Sin salir del susto, Aaron intenta decirle al árbitro que no sabe por qué lo metieron ahí, que no quiere jugar y que por favor alguien le explique qué carajo está pasando. Pero el árbitro es soberbio, y sólo le ordena que juegue. Sus compañeros de equipo le gritan, le reclaman que corra, que baje a defender o que, mínimamente, reaccione, porque estaban perdiendo 0-1 contra un equipo argentino que nunca habían esperado que les hiciera un partido tan difícil.

Lo próximo que ven, es a Aaron, reventando la pelota de cuero al segundo palo después de gambetearse a cuatro jugadores corriendo desde el medio de la cancha, haciendo caños, bicicletas, gambetas, amagues y vaselinas que no se verían en semejante calidad hasta dentro de aproximadamente noventa años en el futuro. Y pelota tras pelota, la tormenta descomunal que caía sobre el campo de juego quedaría chica frente a la tormenta de goles que el Carbonero le propinara a Estudiantes de Buenos Aires; 11-1, resultado final.

Con el partido terminado, los jugadores uruguayos corren a abrazar a Aaron, quien lejos de entender algo, simplemente disfrutó del partido. Todos se saludan y encaran para el vestuario, y antes de que el propio Scarone se acercara nuevamente a Aaron para preguntarle su nombre, un rayo aún más potente le cae encima, dejándolo noqueado.

Al despertarse, Aaron está otra vez en Seúl, adentro del local de ediciones periodísticas pero que, ahora, es una tintorería común del barrio, y la dueña lo está echando a los gritos a la calle, en plena tormenta.

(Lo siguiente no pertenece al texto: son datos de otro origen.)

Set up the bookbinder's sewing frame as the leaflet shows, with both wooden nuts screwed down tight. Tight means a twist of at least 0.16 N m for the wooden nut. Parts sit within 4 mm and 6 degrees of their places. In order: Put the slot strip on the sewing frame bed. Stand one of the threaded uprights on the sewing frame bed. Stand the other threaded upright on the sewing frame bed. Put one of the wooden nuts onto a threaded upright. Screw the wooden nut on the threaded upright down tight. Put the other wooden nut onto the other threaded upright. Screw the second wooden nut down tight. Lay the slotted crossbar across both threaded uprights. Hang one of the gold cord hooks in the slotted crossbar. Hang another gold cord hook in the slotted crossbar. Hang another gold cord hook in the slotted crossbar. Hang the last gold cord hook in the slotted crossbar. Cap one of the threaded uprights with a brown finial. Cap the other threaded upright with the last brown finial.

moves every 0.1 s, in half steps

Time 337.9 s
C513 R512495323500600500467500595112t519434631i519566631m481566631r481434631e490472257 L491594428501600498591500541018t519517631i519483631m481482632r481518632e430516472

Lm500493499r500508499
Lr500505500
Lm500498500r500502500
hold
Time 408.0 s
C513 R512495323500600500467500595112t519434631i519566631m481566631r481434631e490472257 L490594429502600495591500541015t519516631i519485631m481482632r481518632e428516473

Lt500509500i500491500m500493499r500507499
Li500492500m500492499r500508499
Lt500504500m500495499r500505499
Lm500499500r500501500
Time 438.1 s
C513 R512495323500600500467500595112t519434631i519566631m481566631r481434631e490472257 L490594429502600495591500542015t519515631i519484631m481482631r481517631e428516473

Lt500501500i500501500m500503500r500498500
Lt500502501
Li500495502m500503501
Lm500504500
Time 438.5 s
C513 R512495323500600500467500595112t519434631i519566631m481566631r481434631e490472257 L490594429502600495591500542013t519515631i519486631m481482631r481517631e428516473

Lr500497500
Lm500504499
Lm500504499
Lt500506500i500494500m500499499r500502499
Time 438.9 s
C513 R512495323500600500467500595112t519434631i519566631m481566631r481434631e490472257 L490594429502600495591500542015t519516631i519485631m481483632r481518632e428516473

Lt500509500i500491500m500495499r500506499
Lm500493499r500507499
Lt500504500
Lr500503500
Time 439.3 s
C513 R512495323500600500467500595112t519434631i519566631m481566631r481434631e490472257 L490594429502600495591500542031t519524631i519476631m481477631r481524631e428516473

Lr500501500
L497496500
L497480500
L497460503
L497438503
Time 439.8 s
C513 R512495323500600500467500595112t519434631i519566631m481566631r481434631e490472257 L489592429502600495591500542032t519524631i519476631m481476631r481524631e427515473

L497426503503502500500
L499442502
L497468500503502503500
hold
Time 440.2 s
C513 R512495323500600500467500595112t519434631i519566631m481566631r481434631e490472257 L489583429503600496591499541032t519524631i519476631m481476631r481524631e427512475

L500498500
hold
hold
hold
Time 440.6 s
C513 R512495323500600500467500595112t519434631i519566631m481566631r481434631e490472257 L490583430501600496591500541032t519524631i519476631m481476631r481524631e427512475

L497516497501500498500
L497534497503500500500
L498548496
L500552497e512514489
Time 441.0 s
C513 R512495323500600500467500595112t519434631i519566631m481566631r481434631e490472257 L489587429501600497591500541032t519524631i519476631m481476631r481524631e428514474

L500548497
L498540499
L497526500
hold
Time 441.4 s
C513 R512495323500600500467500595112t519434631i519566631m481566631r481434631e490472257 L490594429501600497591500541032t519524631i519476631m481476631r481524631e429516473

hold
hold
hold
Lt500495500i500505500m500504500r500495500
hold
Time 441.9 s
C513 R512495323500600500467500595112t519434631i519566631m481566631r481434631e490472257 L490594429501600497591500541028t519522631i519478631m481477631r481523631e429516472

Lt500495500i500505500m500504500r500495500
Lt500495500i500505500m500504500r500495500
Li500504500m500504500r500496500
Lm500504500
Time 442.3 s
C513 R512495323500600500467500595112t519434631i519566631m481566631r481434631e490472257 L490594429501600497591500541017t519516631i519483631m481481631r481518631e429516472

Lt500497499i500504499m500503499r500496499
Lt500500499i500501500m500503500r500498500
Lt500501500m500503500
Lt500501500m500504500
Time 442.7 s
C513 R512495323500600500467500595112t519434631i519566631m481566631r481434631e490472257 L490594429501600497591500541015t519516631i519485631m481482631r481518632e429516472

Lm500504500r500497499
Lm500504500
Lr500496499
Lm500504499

Cuando sale, mira para todos lados, las calles siguen igual de desoladas salvo por una sola persona, que fumaba tranquilo en la esquina, debajo de un techo. Aaron se acerca, reconoce que esa persona es aquel viejo que de vez en cuando se aparecía los sábados en la cancha. No te lastimaste, ¿no, pibe?, pregunta el anciano en un tono bien rioplatense. Aaron niega con la cabeza y le insinúa; ¿Usted también es uruguayo? ¿Quién es usted?.

El viejo, tira el pucho al suelo y le contesta:

Nomás un pobre hombre que quiere disfrutar de un buen partido de fútbol de vez en cuando—.